Errors & Retries
Errors surface in two places:
- HTTP responses on the submit / get / update endpoints — validation, auth, rate-limit, or server issues.
- Step status inside a returned workflow — the request succeeded, but a step reached
failed,expired, orcanceled.
The orchestrator races providers internally, so transient provider failures (one worker crashing, one region being slow) are usually invisible to you — a different provider claims the job. You only see step-level failures once every viable provider has been exhausted.
HTTP error shape
Validation and error responses use the standard RFC 7807 application/problem+json shape (ProblemDetails / ValidationProblemDetails):
{
"type": "https://tools.ietf.org/html/rfc9110#section-15.5.1",
"title": "One or more validation errors occurred.",
"status": 400,
"errors": {
"steps[0].input.resolution": [
"The value '4k' is not valid for resolution."
]
}
}Fields:
status— the HTTP status code (also in the response line).title— short, human-readable summary.detail— longer description when the orchestrator can give one.errors— present on400validation failures; JSON Pointer–style paths → list of messages.instance/type— optional URIs identifying the specific occurrence and error class.
HTTP status taxonomy
| Code | Meaning | Retry? |
|---|---|---|
400 Bad Request | Body failed validation. errors map tells you exactly which fields. | No — fix the request. |
401 Unauthorized | Missing / expired / malformed bearer token. | No — obtain a new token. |
403 Forbidden | Token is valid but can't perform this operation (recipe not enabled for your tier, mature content not permitted, etc.). | No — request access; don't retry as-is. |
404 Not Found | Workflow or blob ID doesn't exist (or the token can't see it). | No — check the ID. |
409 Conflict | The workflow is in a state that blocks this mutation (e.g. updating a step that already started). | Maybe — refetch and reconcile. |
429 Too Many Requests | Rate-limit hit. | Yes, with backoff. |
5xx Server Error | Transient orchestrator issue. | Yes, with backoff. |
Retry guidance for 429 / 5xx: exponential backoff with jitter, capped at ~30 s between attempts, give up after ~5 tries.
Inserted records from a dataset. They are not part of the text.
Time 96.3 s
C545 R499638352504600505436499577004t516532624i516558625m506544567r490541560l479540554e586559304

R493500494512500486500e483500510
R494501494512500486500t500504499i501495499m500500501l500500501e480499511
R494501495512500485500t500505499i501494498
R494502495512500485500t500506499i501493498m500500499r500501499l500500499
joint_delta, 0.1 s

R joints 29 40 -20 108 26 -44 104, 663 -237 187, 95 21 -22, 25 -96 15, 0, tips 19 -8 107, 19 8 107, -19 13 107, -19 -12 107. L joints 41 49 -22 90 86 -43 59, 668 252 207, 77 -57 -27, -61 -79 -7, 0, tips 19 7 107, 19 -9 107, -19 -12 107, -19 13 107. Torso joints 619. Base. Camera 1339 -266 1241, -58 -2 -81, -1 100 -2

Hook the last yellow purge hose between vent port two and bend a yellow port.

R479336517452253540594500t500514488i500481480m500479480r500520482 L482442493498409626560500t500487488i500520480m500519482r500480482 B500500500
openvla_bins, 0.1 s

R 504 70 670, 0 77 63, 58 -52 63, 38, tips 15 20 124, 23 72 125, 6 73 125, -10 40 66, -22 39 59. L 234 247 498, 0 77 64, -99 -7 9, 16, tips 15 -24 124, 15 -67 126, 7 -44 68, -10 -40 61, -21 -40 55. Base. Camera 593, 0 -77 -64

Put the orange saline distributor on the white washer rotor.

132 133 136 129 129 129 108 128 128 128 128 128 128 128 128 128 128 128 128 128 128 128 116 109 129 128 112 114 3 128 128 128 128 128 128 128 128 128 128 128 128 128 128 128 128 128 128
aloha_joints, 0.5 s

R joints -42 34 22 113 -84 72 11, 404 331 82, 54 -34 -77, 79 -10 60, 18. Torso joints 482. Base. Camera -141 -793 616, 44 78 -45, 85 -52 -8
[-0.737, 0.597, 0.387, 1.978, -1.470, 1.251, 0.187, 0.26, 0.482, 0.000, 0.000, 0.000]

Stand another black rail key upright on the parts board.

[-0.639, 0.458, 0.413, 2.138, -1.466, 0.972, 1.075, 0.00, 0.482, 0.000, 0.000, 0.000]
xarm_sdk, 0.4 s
Don't retry 400 / 401 / 403 / 404 until you've fixed the underlying issue.
Step-level failures
A 200 / 202 on submit means the workflow was accepted — individual steps can still fail later. The Workflow payload you get back (or that arrives by webhook) carries per-step status:
{
"id": "wf_01HXYZ...",
"status": "failed",
"steps": [
{
"name": "0",
"$type": "videoGen",
"status": "failed",
"jobs": [
{
"status": "failed",
"reason": "no_provider_available",
"blockedReason": null
}
]
}
]
}Workflow / step / job statuses share the same enum: unassigned, preparing, scheduled, processing, succeeded, failed, expired, canceled. Terminal states are succeeded, failed, expired, canceled — once reached, they do not change.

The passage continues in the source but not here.